Client LiveUpdate log file

Updated: 12 Sep 2011 | 6 comments
Jamit's picture
Jamit
0 0 Votes
Login to vote
This issue has been solved. See solution.

Hi All,

We have been experiencing some problems with LiveUpdate that Tech Support have not been able to resolve for us. I am looking at client LiveUpdate log files 

(C:\Documents and Settings\All Users\Application Data\Symantec\LiveUpdate\Log.LiveUpdate) and I am looking for some resources that would be able to help me interperate the contents of the log file. I have had a look at the LiveUpdate Administrator Getting Started Guide.pdf and that has no information on what I seek. Does anyone know if there are any guides around for trouble shooting the LU logs?

LU Server is 2.2

LU Client 3.3

SEPM 11 RU6 MP3

SEP Clients RU4 --> RU6 MP2

Client OS WinXP SP3

 

Thanks 

Discussion Filed Under:
, ,

Comments

Rafeeq's picture
07
Sep
2011
0 Votes 0
Login to vote
Rafeeq

hi

this has all the steps

 

Symantec Endpoint Protection: LiveUpdate Troubleshooting Flowchart

 

http://www.symantec.com/business/support/index?page=content&id=TECH95790

Please don't forget to mark your thread solved with whatever answer helped you : ) Rafeeq

Mick2009's picture
08
Sep
2011
2 Votes +2
Login to vote
Mick2009
Symantec Employee

LUA 2.x Issue-?

Hi Jamit,

Are you having trouble getting the SEPM to update its definitions from the LUA 2.x server?  Or the SEP clients?  (Or both?)

> LU Server is 2.2

The very first thing that I recommend is to get that server uopgraded to LUA 2.3!

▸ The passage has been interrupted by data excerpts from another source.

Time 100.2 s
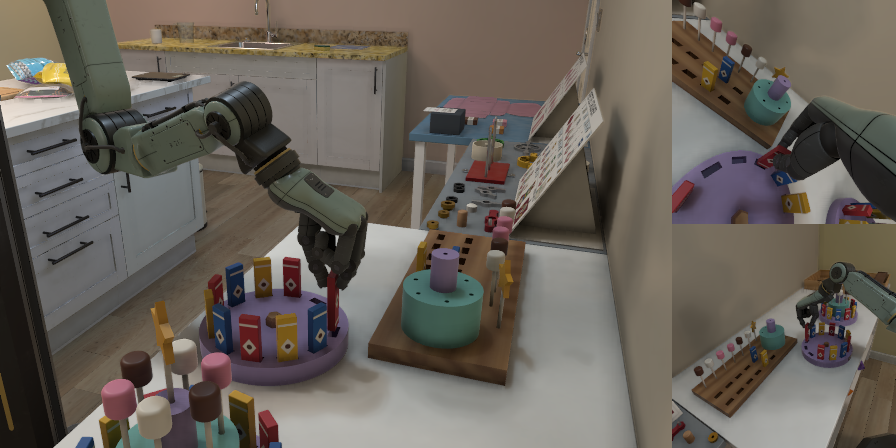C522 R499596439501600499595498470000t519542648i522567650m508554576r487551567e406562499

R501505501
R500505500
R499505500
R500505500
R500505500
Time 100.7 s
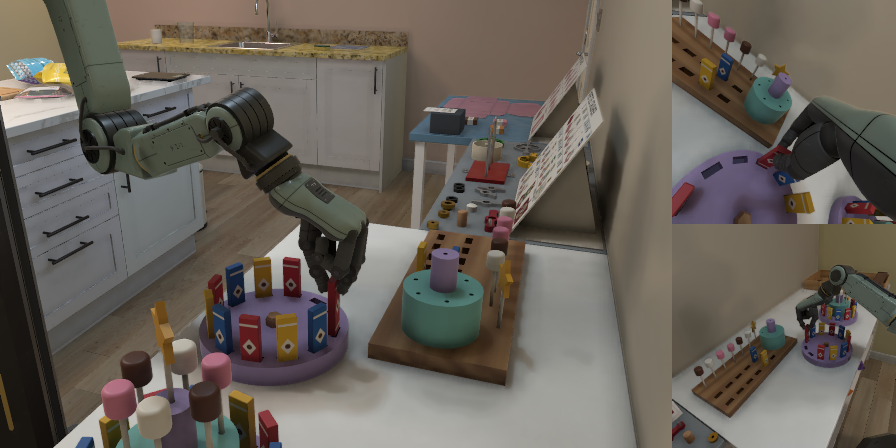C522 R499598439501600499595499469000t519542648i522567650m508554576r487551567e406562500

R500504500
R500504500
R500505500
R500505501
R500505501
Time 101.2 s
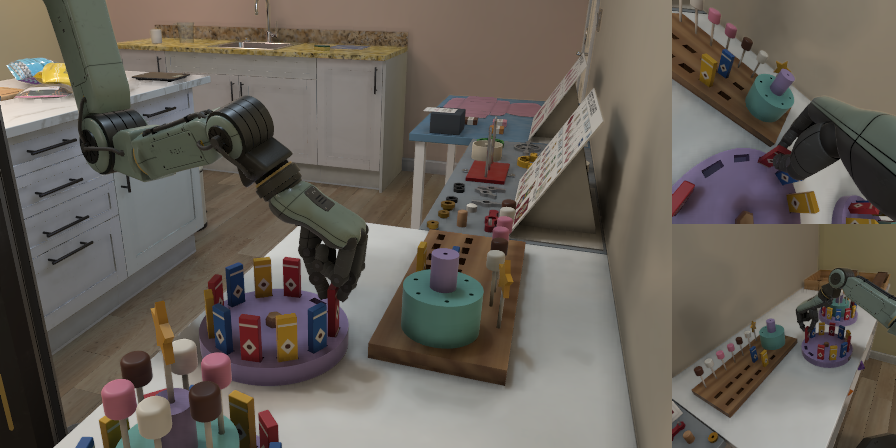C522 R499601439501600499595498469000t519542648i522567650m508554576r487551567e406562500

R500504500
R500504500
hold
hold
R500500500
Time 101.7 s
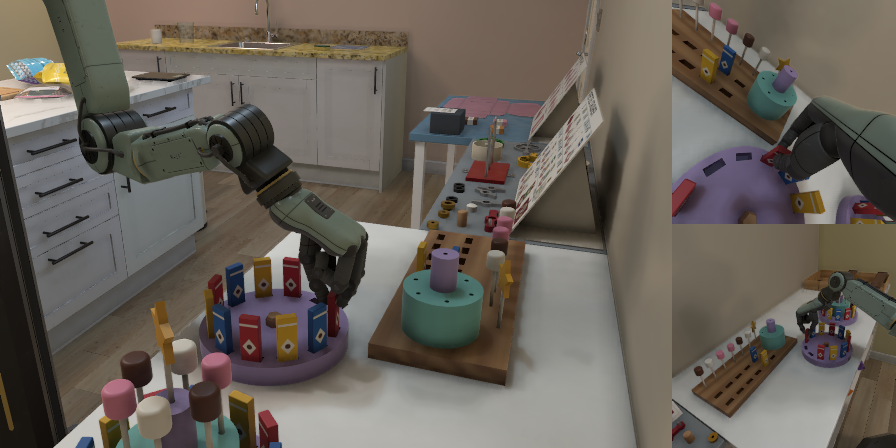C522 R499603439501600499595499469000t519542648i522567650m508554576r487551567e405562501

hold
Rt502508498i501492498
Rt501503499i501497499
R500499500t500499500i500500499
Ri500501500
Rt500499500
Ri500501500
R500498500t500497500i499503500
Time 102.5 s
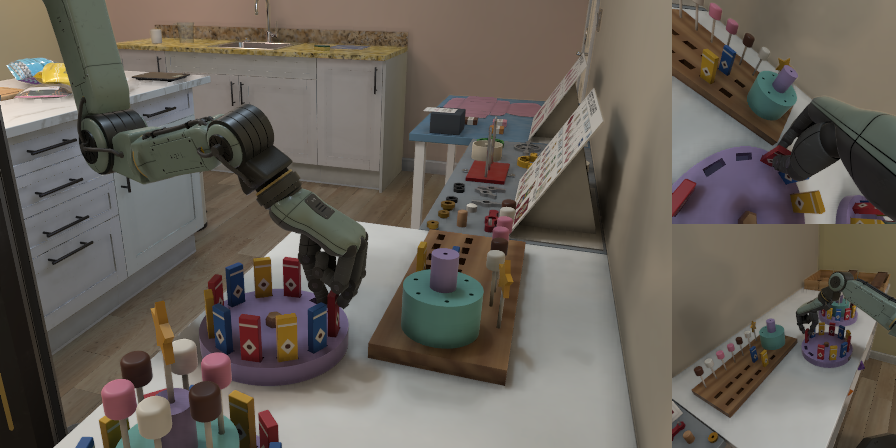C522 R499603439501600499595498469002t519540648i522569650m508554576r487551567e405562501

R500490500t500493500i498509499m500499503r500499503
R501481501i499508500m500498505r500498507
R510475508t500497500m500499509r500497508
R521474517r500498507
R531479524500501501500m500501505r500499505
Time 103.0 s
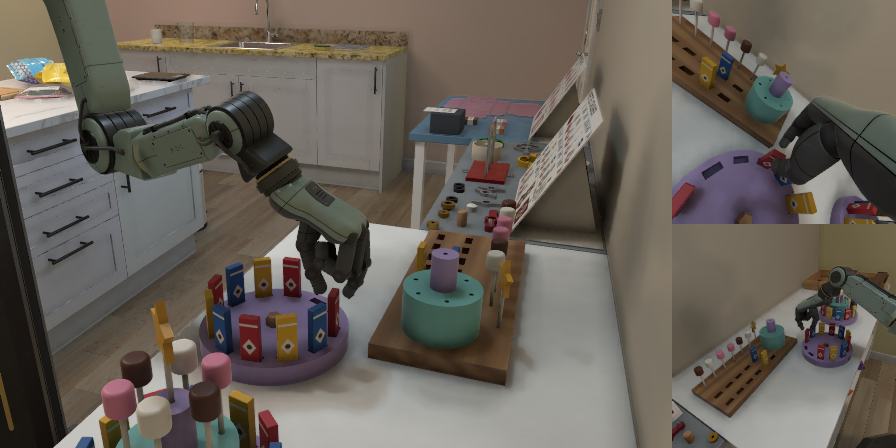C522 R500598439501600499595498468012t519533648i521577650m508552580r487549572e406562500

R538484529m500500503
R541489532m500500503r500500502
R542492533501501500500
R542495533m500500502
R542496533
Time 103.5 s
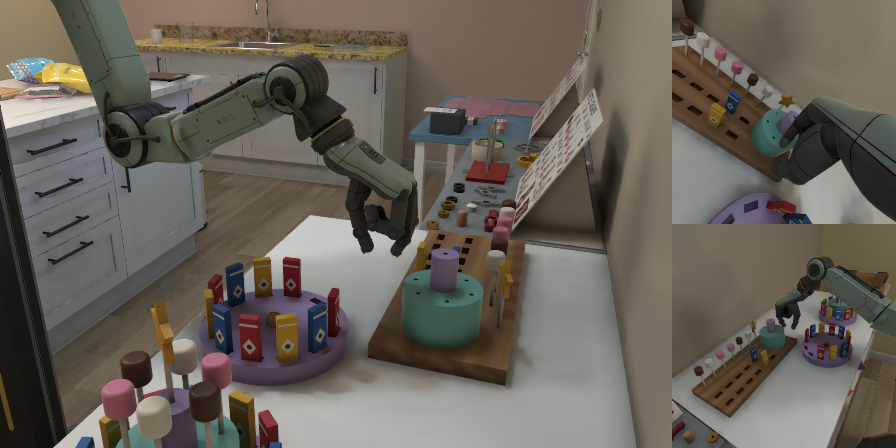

LiveUpdate Administrator 2.3: What's New
 
 

New features and enhancements in LUA 2.3:

  • Rapid configuration export and restore.
  • LUA’s download tasks can now automatically resume and retry file downloads.
  • Event driven email notification (with SMTP authentication support) to notify user(s) in case of download/distribution failures.
  • Ability to auto-start a distribution task after a specified download task.
  • Automatic LUA database maintenance, to ensure reliable and responsive operations.
  • Partially completed download and distribution tasks now show an accurate percentage of completion via the activity monitor.
  • Fast access to Symantec’s LUA best practice recommendations provided via the install wizard and program menu.
  • Optimized load times for the LUA console home page and event log (from several minutes to few seconds)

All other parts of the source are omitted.